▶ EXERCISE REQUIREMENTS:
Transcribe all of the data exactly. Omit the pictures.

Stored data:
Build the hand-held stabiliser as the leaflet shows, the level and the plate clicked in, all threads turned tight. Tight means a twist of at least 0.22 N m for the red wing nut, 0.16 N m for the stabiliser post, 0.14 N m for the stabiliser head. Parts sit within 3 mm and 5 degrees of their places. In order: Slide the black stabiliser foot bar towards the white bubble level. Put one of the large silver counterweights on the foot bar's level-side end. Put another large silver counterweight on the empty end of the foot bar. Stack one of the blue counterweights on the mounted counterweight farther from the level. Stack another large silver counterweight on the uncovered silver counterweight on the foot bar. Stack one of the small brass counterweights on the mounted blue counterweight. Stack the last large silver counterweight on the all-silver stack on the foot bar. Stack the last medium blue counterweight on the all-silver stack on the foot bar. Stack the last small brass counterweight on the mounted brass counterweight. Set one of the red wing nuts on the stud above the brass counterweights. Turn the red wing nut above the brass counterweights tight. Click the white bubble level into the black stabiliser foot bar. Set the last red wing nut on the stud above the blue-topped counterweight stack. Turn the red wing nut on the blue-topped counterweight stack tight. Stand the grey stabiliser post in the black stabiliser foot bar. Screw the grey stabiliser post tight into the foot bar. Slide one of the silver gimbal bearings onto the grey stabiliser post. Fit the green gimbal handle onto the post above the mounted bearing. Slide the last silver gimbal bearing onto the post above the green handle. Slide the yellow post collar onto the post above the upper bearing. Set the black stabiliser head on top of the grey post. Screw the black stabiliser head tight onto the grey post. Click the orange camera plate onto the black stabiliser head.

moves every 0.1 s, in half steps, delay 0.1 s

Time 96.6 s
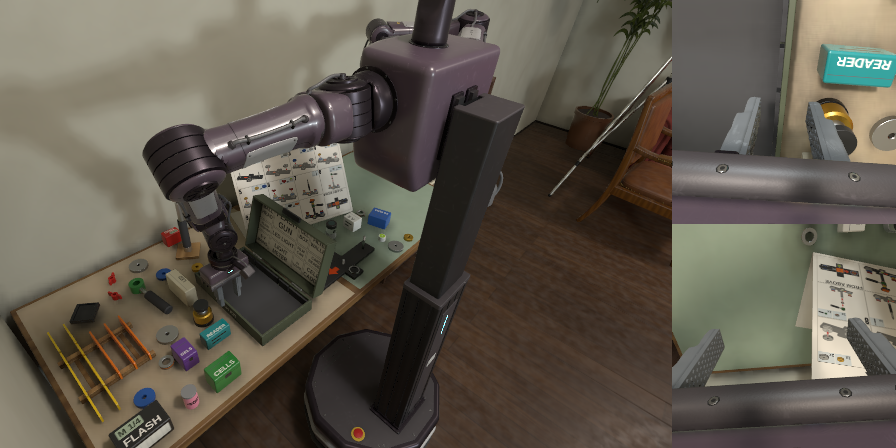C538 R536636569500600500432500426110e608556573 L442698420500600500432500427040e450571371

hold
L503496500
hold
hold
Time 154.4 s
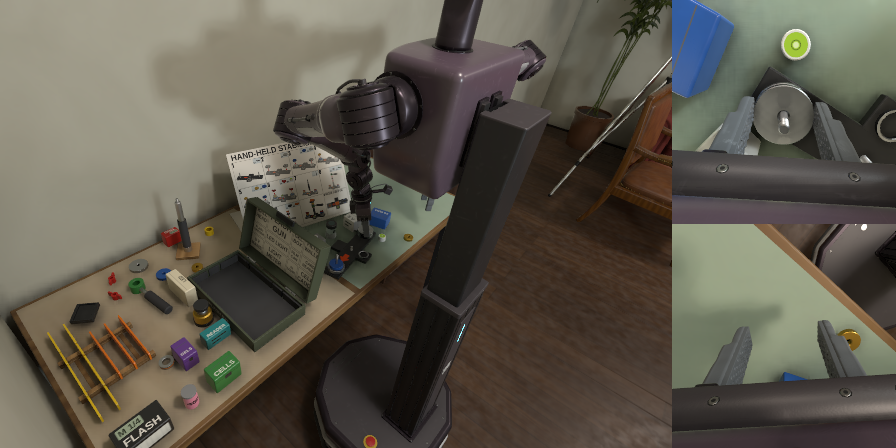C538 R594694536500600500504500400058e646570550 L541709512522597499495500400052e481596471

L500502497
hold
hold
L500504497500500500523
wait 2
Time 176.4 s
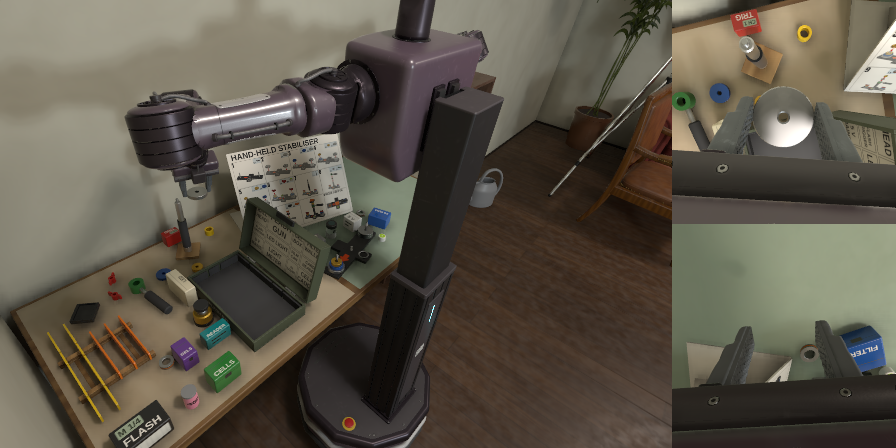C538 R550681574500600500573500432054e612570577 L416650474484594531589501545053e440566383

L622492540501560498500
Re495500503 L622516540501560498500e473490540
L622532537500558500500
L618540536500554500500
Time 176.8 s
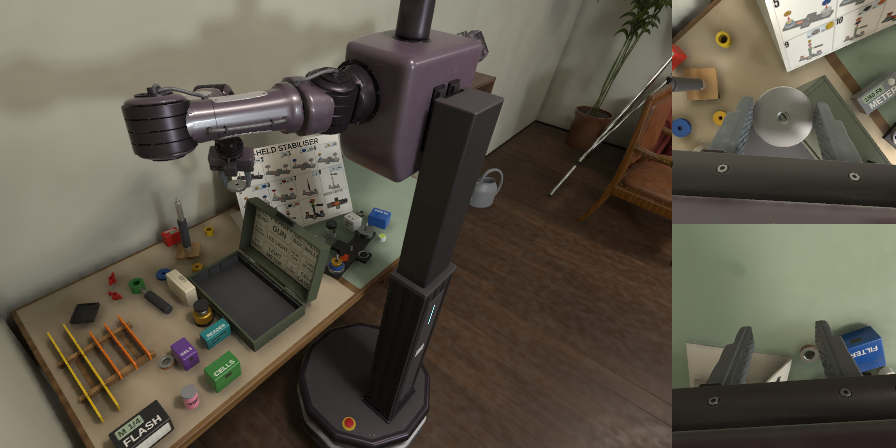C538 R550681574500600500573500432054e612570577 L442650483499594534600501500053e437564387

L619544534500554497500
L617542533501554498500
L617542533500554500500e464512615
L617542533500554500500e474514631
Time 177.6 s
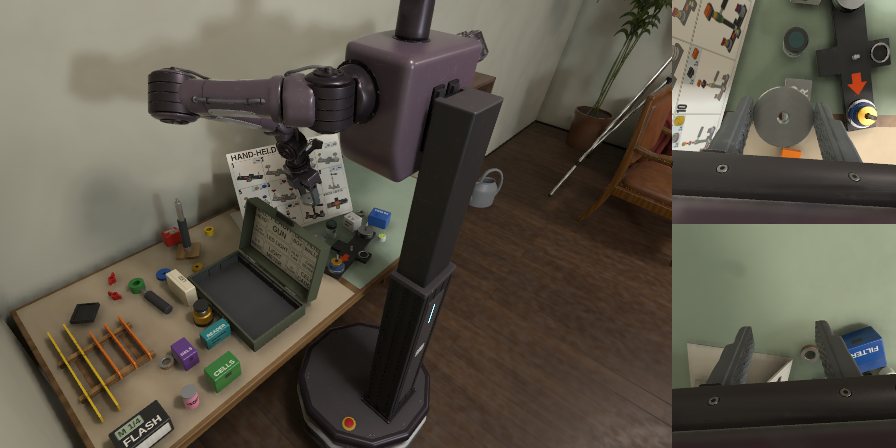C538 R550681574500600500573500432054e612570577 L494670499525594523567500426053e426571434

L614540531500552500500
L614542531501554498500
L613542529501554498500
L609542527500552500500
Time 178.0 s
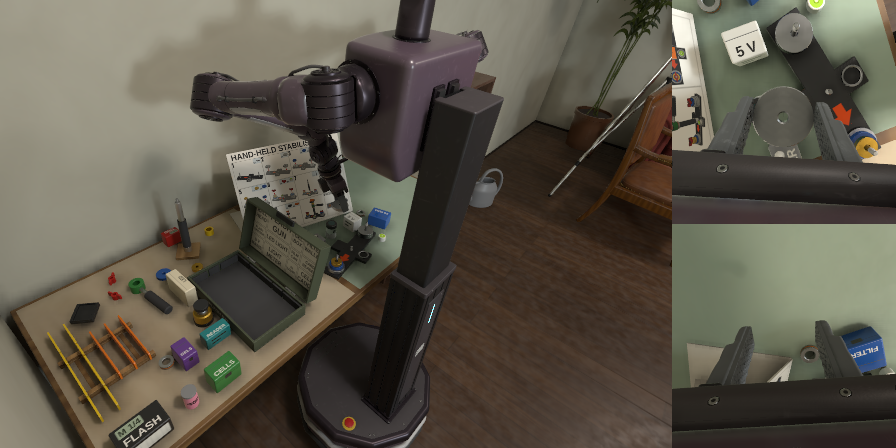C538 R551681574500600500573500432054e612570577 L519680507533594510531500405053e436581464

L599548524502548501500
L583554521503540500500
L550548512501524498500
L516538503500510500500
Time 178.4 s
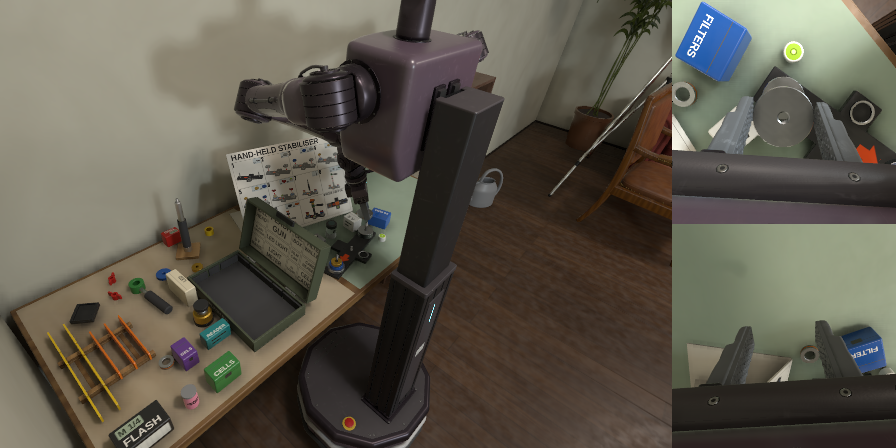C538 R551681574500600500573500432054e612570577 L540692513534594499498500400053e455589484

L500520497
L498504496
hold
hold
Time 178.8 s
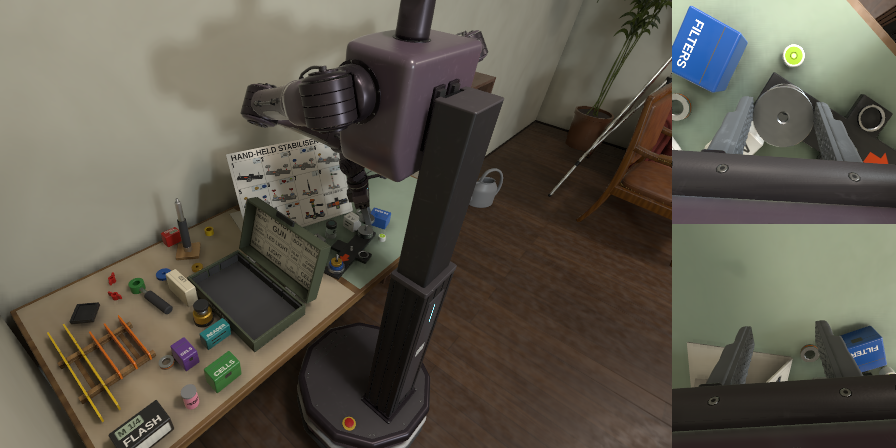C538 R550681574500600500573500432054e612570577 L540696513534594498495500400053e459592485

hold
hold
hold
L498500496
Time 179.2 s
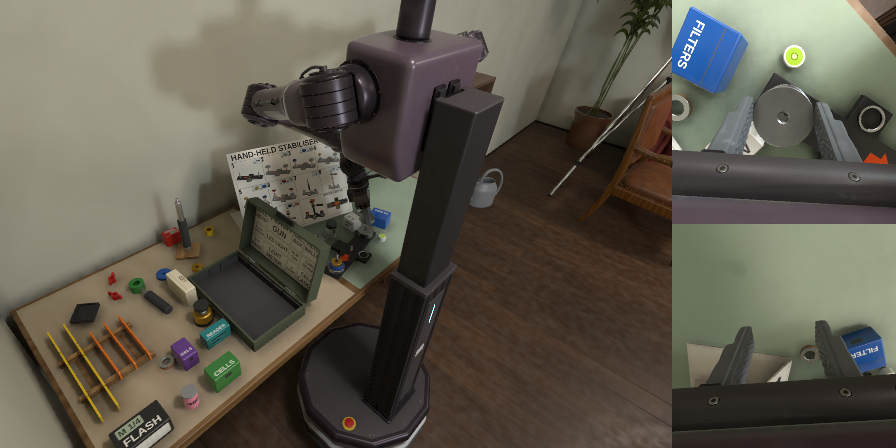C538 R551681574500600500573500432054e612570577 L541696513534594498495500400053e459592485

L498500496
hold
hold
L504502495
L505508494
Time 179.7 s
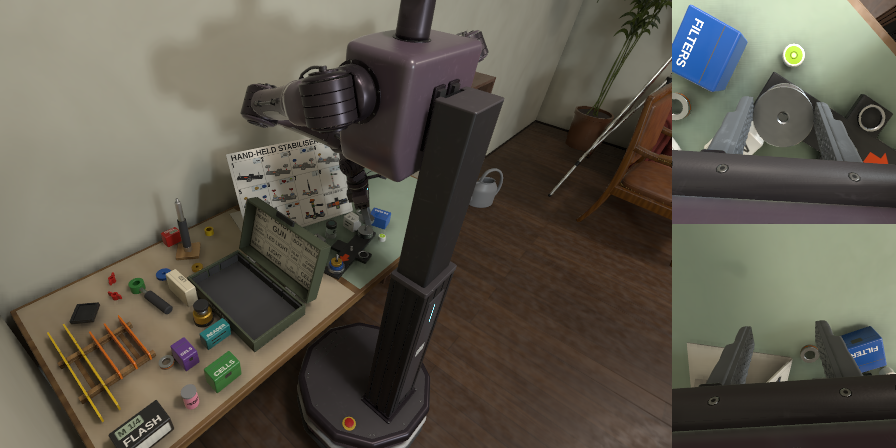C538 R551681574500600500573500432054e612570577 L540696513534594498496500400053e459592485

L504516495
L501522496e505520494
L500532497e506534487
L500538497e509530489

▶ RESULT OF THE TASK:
Build the hand-held stabiliser as the leaflet shows, the level and the plate clicked in, all threads turned tight. Tight means a twist of at least 0.22 N m for the red wing nut, 0.16 N m for the stabiliser post, 0.14 N m for the stabiliser head. Parts sit within 3 mm and 5 degrees of their places. In order: Slide the black stabiliser foot bar towards the white bubble level. Put one of the large silver counterweights on the foot bar's level-side end. Put another large silver counterweight on the empty end of the foot bar. Stack one of the blue counterweights on the mounted counterweight farther from the level. Stack another large silver counterweight on the uncovered silver counterweight on the foot bar. Stack one of the small brass counterweights on the mounted blue counterweight. Stack the last large silver counterweight on the all-silver stack on the foot bar. Stack the last medium blue counterweight on the all-silver stack on the foot bar. Stack the last small brass counterweight on the mounted brass counterweight. Set one of the red wing nuts on the stud above the brass counterweights. Turn the red wing nut above the brass counterweights tight. Click the white bubble level into the black stabiliser foot bar. Set the last red wing nut on the stud above the blue-topped counterweight stack. Turn the red wing nut on the blue-topped counterweight stack tight. Stand the grey stabiliser post in the black stabiliser foot bar. Screw the grey stabiliser post tight into the foot bar. Slide one of the silver gimbal bearings onto the grey stabiliser post. Fit the green gimbal handle onto the post above the mounted bearing. Slide the last silver gimbal bearing onto the post above the green handle. Slide the yellow post collar onto the post above the upper bearing. Set the black stabiliser head on top of the grey post. Screw the black stabiliser head tight onto the grey post. Click the orange camera plate onto the black stabiliser head.

moves every 0.1 s, in half steps, delay 0.1 s

Time 96.6 s
C538 R536636569500600500432500426110e608556573 L442698420500600500432500427040e450571371

hold
L503496500
hold
hold
Time 154.4 s
C538 R594694536500600500504500400058e646570550 L541709512522597499495500400052e481596471

L500502497
hold
hold
L500504497500500500523
wait 2
Time 176.4 s
C538 R550681574500600500573500432054e612570577 L416650474484594531589501545053e440566383

L622492540501560498500
Re495500503 L622516540501560498500e473490540
L622532537500558500500
L618540536500554500500
Time 176.8 s
C538 R550681574500600500573500432054e612570577 L442650483499594534600501500053e437564387

L619544534500554497500
L617542533501554498500
L617542533500554500500e464512615
L617542533500554500500e474514631
Time 177.6 s
C538 R550681574500600500573500432054e612570577 L494670499525594523567500426053e426571434

L614540531500552500500
L614542531501554498500
L613542529501554498500
L609542527500552500500
Time 178.0 s
C538 R551681574500600500573500432054e612570577 L519680507533594510531500405053e436581464

L599548524502548501500
L583554521503540500500
L550548512501524498500
L516538503500510500500
Time 178.4 s
C538 R551681574500600500573500432054e612570577 L540692513534594499498500400053e455589484

L500520497
L498504496
hold
hold
Time 178.8 s
C538 R550681574500600500573500432054e612570577 L540696513534594498495500400053e459592485

hold
hold
hold
L498500496
Time 179.2 s
C538 R551681574500600500573500432054e612570577 L541696513534594498495500400053e459592485

L498500496
hold
hold
L504502495
L505508494
Time 179.7 s
C538 R551681574500600500573500432054e612570577 L540696513534594498496500400053e459592485

L504516495
L501522496e505520494
L500532497e506534487
L500538497e509530489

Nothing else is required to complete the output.